Не привыкшего к длинным дорогам Максима сутки в поезде изрядно утомили, и новый знакомый прекрасно это понимал. Привез его в съемную однушку, денег взял по-божески и оставил отдыхать, предложив позвонить завтра.
Так и началась столичная жизнь Француза.
Когда Максиму позвонили и сообщили, что с ним хочет встретиться Купер, сердце его дало сбой.
И неудивительно: за четыре месяца, прошедших после приезда из Южноморска в столицу, Француза не раз мотало от ощущения полнейшей жизненной безнадеги к призрачной надежде и в обратном направлении.
Копоть дал ему кое-какие контакты, но, как быстро понял Максим, его сфера профессиональной деятельности была все-таки далека от музыки. Поработать раз в месяц в свободное время, для удовольствия, бубнотрясом – это одно, но заниматься концертами и квартирниками – совсем другое. Извини, Максимильяно, тут уж ты сам, мне тебя за ручку водить некогда, волка ноги кормят…
За четыре месяца столичной житухи очередной понаехавший пообщался едва ли не с тремя десятками разговорчивых ребят, неизменно проявлявших неподдельный горячий интерес к творчеству нового знакомца и всячески обещавших помощь в построении карьеры.
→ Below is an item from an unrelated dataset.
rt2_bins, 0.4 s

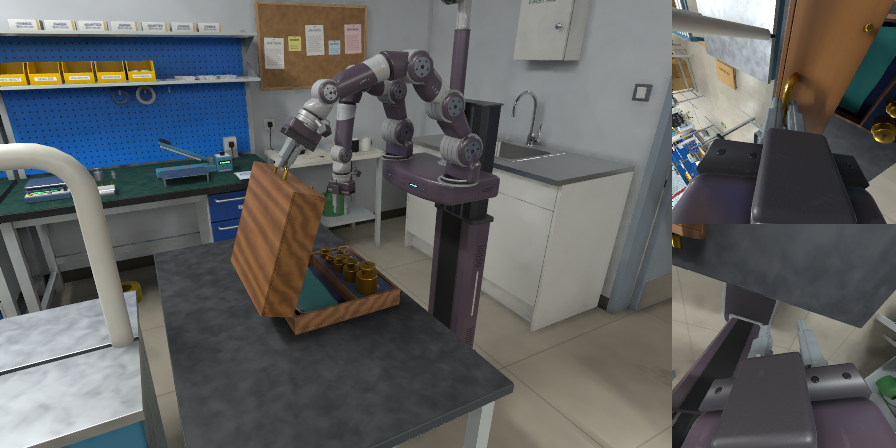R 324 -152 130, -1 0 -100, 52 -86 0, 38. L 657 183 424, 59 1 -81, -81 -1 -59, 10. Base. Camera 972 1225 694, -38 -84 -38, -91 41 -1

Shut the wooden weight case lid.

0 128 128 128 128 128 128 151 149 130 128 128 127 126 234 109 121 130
Однако как только выяснялось, что у знакомца нет денег на раскрутку, их интерес быстро угасал.
Нет, они ни в коем случае не отказывались помочь, но…
Понимаешь, старик, нужный мужик сейчас на гастролях. Но даже если мы разыщем его по телефону в гостинице, ничего решать он, не увидев и не услышав тебя, не станет. Уж извини, такие серьезные дела на расстоянии не делаются. Личные контакты рулят, прости за банальность…
Кассету с записями они, конечно, взять были готовы, но Максим тоже не лох, кассету обещал дать послушать только самом
Тогда, старик, надо ждать его возвращения. Как только приедет, мы сразу тебе свистнем три-шестнадцать…
Через неделю выяснялось, что нужный мужик уже побывал в Белокаменной, но опять умчался на гастроли. Сам понимаешь, старик, у мужика чёс, сейчас такое время – нужно успеть бабла нарубить, а потом уже можно вкладываться, но инфляция, сам понимаешь, какая, деревянный летит в пропасть, а баксов на всех желающих не хватает…
И так раз за разом, раз за разом…
С Купером он познакомился на одном из квартирников, тот и сам лабал в программе, и музон его показался Максиму ништяковым. Да и в общении он, как и Копоть, не выпендривался, не строил из себя крутого мэна.
– Константин Куприянов. А попросту – Купер.
– Максим Коробов. По-простому – Француз.
– А почему Француз?
Максим пожал плечами:
– Да я уже и не помню. Пацаны когда-то прозвали.
Улыбка у Купера оказалась вполне доброжелательной.